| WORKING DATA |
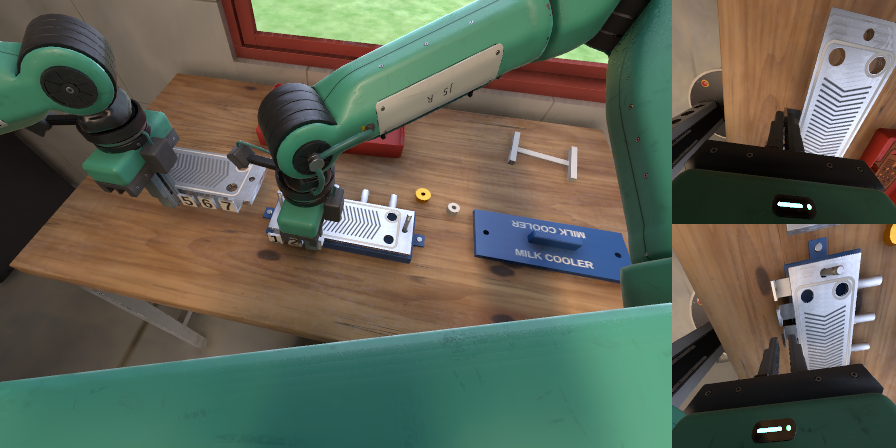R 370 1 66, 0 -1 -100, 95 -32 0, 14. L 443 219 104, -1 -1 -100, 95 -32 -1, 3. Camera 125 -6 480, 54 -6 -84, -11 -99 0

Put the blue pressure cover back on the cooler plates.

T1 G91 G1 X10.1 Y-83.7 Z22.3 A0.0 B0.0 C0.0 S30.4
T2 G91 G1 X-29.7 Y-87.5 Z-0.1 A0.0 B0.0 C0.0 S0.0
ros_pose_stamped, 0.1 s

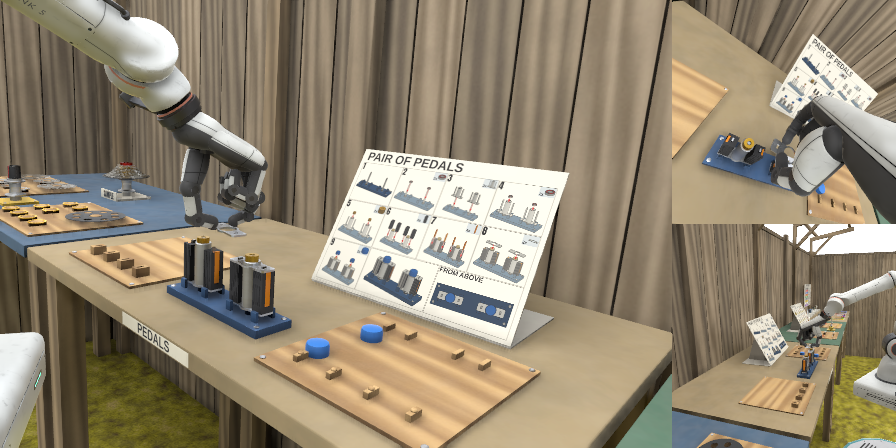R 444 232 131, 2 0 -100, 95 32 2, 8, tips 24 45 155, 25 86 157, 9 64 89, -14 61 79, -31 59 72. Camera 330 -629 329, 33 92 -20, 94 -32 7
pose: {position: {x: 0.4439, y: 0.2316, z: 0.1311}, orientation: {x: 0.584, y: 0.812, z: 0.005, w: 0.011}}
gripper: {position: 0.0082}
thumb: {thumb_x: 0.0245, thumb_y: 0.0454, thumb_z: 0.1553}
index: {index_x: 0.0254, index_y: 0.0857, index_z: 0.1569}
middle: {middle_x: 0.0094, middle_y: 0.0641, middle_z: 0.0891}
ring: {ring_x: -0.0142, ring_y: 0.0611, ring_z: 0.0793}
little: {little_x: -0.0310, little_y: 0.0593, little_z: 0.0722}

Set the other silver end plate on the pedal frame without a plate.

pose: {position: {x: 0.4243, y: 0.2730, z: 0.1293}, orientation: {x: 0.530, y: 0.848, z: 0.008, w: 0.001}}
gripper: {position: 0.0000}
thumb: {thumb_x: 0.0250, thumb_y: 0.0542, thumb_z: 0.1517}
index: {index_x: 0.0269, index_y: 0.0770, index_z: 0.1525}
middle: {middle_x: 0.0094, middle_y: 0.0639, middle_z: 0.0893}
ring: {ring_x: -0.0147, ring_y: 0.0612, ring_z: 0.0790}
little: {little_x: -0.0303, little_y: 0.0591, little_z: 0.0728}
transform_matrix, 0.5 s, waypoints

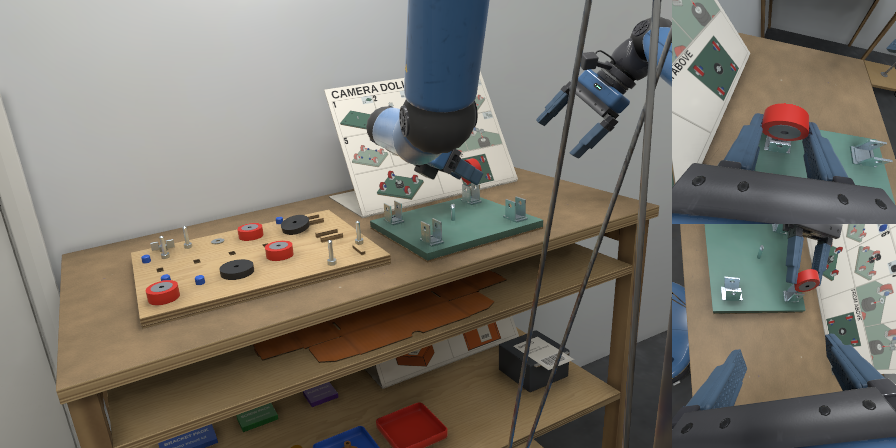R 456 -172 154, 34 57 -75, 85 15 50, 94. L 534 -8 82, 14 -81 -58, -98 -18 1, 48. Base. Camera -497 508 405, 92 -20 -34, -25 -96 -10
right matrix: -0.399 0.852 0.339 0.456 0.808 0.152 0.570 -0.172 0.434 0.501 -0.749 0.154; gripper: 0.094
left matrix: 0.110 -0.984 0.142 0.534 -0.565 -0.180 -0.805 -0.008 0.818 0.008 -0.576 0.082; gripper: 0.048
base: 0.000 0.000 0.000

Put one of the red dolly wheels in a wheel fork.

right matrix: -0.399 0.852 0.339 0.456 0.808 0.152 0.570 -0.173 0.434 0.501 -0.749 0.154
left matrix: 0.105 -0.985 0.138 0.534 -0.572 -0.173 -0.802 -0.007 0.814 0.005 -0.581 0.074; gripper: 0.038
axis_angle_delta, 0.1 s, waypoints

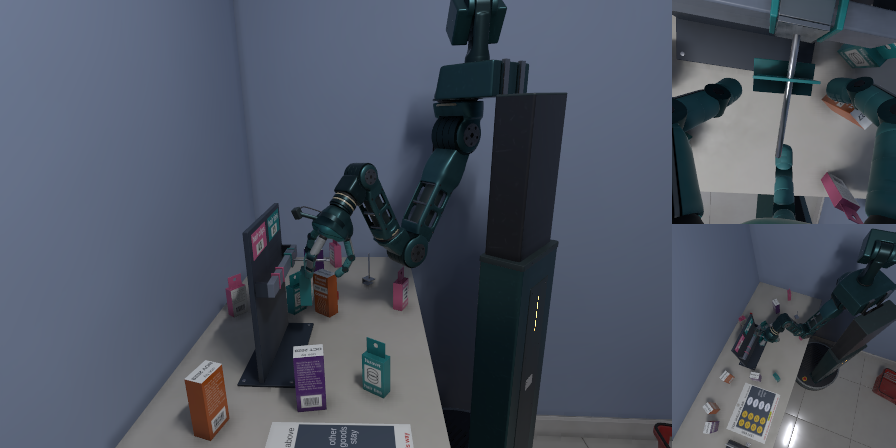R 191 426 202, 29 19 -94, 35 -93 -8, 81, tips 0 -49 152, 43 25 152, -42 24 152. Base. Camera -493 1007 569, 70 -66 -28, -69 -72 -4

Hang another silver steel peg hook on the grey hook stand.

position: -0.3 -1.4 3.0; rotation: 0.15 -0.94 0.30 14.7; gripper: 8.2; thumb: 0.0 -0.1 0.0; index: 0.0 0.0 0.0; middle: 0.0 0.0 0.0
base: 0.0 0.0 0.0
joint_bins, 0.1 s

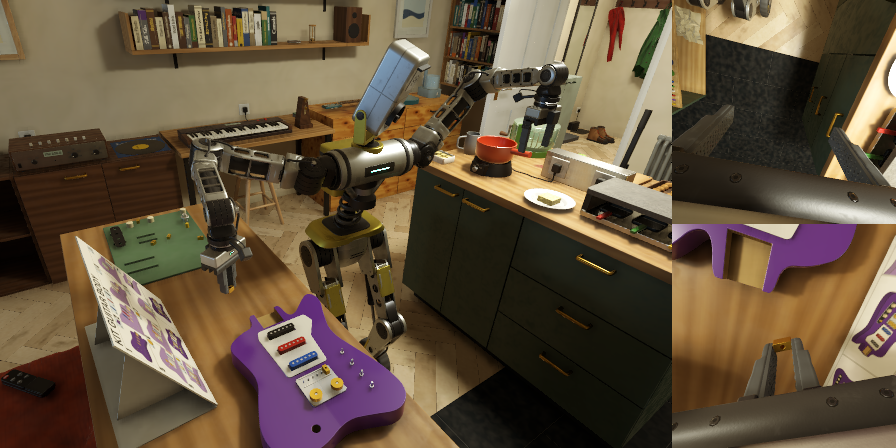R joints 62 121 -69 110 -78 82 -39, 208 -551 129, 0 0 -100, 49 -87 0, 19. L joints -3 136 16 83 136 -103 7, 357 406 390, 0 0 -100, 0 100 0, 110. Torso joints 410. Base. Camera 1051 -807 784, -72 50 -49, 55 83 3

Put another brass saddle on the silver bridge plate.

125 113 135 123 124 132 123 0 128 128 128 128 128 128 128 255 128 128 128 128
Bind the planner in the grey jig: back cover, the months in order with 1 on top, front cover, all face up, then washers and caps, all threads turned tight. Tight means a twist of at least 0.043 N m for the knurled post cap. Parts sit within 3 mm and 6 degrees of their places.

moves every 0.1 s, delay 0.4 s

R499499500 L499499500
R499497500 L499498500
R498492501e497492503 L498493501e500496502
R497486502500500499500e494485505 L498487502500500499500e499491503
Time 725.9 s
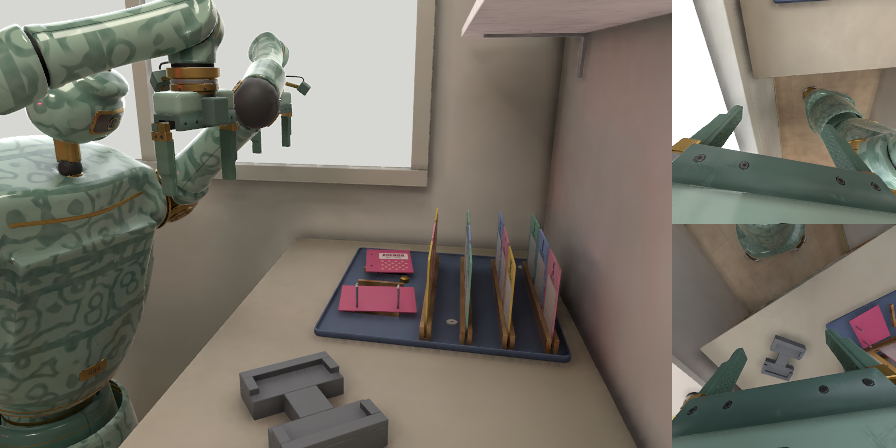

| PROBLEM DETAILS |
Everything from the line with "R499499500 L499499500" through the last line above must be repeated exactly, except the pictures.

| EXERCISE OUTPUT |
R499499500 L499499500
R499497500 L499498500
R498492501e497492503 L498493501e500496502
R497486502500500499500e494485505 L498487502500500499500e499491503
Time 725.9 s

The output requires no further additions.